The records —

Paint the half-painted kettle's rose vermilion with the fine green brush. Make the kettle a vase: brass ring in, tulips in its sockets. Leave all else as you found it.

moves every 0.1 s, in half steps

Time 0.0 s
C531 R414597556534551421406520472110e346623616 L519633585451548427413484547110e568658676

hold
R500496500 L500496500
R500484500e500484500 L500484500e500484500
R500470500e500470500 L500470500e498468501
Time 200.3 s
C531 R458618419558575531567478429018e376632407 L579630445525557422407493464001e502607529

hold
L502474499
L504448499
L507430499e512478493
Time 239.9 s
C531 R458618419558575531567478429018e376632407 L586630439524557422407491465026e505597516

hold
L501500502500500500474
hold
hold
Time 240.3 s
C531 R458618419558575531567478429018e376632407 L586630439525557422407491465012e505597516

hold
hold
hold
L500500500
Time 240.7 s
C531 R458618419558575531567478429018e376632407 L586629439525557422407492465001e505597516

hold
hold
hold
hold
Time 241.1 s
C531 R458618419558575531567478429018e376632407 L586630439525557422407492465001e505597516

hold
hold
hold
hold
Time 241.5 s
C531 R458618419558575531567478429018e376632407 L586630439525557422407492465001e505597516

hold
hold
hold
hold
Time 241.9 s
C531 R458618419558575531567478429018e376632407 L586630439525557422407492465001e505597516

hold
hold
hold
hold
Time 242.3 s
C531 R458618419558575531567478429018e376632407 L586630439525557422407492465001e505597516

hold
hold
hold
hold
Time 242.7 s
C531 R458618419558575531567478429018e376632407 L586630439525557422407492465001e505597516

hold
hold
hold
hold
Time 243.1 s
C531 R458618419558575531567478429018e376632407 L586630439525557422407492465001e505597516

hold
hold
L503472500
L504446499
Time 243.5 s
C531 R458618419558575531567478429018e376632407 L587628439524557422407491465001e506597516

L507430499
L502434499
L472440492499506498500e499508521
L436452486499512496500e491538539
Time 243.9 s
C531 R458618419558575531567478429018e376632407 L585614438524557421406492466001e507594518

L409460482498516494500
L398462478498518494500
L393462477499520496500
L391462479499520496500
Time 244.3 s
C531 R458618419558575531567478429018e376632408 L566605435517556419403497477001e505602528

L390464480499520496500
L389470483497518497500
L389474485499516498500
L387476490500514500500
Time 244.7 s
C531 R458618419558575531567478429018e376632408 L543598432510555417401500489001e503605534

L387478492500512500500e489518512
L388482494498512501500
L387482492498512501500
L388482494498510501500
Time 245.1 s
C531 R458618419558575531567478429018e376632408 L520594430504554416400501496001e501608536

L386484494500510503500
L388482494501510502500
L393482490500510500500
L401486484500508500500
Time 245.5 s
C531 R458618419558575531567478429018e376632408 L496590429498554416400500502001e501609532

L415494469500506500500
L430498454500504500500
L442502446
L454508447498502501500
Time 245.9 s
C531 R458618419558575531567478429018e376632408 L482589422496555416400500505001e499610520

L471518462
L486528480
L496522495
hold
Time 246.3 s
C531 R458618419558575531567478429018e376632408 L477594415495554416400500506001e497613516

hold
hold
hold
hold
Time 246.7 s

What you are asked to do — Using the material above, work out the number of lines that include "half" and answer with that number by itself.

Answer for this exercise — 2